Tuesday, January 22, 2013

On Anti-Semitism and Israel

On Sunday, January 13, I attended an End The New Jim Crow event at the Woodstock Jewish Congregation. When asked about the Jewish perspective on The New Jim Crow, Rabbi Kligler talked about the correspondence of racism and anti-Semitism as one of the main reasons that Jews should care about racism. 
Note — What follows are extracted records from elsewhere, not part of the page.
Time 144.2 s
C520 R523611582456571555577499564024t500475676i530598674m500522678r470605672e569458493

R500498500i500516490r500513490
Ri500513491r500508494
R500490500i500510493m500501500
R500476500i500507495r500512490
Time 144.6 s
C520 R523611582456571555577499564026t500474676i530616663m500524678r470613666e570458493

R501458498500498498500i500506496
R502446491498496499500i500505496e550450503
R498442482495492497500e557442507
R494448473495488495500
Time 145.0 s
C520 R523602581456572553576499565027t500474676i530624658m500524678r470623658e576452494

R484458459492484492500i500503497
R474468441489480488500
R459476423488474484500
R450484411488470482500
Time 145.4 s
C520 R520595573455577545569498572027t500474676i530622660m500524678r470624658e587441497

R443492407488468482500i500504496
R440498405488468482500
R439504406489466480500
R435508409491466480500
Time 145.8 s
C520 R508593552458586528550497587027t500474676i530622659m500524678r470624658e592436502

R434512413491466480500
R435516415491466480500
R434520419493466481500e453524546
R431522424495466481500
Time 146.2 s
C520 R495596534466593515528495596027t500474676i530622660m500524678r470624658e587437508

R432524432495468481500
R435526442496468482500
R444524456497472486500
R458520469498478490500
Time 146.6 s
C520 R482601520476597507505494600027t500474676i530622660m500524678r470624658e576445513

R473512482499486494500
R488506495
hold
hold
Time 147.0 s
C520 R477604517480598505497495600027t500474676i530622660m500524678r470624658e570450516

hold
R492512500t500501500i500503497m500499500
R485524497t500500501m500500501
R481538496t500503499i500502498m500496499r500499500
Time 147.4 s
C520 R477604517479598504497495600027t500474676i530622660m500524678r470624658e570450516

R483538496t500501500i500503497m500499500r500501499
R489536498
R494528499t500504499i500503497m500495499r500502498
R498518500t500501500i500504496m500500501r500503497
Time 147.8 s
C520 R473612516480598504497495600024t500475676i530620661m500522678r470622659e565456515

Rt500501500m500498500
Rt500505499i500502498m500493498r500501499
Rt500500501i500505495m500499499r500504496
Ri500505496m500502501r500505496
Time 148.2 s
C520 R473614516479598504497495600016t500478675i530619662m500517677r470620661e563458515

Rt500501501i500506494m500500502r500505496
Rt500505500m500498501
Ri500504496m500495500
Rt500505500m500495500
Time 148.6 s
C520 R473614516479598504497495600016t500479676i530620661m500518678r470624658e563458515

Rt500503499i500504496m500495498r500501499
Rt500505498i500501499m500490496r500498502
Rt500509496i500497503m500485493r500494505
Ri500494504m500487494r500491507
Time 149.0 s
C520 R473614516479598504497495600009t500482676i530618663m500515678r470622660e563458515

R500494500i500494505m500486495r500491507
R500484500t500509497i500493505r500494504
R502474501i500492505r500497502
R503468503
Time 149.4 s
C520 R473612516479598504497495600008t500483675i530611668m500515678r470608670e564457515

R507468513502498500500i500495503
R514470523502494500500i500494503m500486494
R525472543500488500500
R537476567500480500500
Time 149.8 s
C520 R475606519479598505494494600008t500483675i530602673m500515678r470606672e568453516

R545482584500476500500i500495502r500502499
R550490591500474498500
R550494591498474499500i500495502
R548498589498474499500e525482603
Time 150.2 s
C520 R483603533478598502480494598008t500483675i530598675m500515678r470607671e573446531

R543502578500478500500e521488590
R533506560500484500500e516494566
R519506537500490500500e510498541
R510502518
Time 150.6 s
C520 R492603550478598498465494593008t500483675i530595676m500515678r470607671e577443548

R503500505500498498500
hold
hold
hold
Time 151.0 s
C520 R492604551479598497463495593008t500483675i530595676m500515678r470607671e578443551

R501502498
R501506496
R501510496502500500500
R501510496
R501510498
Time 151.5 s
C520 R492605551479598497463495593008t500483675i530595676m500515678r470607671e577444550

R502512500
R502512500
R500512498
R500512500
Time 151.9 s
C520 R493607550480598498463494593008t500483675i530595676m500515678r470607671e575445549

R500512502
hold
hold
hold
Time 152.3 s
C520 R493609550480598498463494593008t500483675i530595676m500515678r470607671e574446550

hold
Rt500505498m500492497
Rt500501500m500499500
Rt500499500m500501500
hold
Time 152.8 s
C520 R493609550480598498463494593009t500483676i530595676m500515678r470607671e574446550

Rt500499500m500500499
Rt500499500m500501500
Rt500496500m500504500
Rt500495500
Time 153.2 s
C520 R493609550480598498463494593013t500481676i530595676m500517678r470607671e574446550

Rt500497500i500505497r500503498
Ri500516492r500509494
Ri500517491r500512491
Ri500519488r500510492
While I take issue with that rationale as being too narrowly based in self-interest and not broadly enough based on shared humanitarian values, it was his example of anti-Semitism to which I most strongly object. He related that since its inception, of the more than 700 votes in the United Nations, over 400 of them have been over Israel, and that this, in and of itself, is anti-Semitic. Now firstly, the concatenation ofIsrael and the Jewish people is troubling. Israel is a state of almost eight million, over twenty percent of whom are Arabs. Yes, the ruling elite are Jewish and the second-class citizens are Arabs and other minorities, but to blur distinctions between criticism of Israel and anti-Semitism is just wrong. 

Secondly, most of the votes condemning Israel concern the ongoing abuse of the Palestinian population and the illegal occupation of their lands. Generally speaking, those votes have broken down along the same lines, more or less, as the November 2012 vote on the elevation of Palestineto non-member observer state status. On that vote, 138 nations voted with the Palestinian side (including France, Italy, Spain, and Switzerland), while only 8 nations (USA, Canada, Czech Republic, Panama, Marshall Islands, Micronesia, Nauru, and Palau) voted with Israel, and there were 41 abstentions.

Now, while anti-Semitism certainly exists and has existed for thousands of years, and Jews certainly suffer and have historically suffered from it, to claim that most of the world is anti-Semitic because it votes against Israel's treatment of Palestinians is farfetched. To see anti-Semitism under every rock cannot possibly be correct, nor does it advance the cause of equal treatment of Jews. Those who do not blindly support Israel, those who even have the temerity to criticize Israel, those who work for Palestinian freedom, are not necessarily anti-Semitic, nor self-hating Jews, and our political and religious leaders should know and acknowledge that.